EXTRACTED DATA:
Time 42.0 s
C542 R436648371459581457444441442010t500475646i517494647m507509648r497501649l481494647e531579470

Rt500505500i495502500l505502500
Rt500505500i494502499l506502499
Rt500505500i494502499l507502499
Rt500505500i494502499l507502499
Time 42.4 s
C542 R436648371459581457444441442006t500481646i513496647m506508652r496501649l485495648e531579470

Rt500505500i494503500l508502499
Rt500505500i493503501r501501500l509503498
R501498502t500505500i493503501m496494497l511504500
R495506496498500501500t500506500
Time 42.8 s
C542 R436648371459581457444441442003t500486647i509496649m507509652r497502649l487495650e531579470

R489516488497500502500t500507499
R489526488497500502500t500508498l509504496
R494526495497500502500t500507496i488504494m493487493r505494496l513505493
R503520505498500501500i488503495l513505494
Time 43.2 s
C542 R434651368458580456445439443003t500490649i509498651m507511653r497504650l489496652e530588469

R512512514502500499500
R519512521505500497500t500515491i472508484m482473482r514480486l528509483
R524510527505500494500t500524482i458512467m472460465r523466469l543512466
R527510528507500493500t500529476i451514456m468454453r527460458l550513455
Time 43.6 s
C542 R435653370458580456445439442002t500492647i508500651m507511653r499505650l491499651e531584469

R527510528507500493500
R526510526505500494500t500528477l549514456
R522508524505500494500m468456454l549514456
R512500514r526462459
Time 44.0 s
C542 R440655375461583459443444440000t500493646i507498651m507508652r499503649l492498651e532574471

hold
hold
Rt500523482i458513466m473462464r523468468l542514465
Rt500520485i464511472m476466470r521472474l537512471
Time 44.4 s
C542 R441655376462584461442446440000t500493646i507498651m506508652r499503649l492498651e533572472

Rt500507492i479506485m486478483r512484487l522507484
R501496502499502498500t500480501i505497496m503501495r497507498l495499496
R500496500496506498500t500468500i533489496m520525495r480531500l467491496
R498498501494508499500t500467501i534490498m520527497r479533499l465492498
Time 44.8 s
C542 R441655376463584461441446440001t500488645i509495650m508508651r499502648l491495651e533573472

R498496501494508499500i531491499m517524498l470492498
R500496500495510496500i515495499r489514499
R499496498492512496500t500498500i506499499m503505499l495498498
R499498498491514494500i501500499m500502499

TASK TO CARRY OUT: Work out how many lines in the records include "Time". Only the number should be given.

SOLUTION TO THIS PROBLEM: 8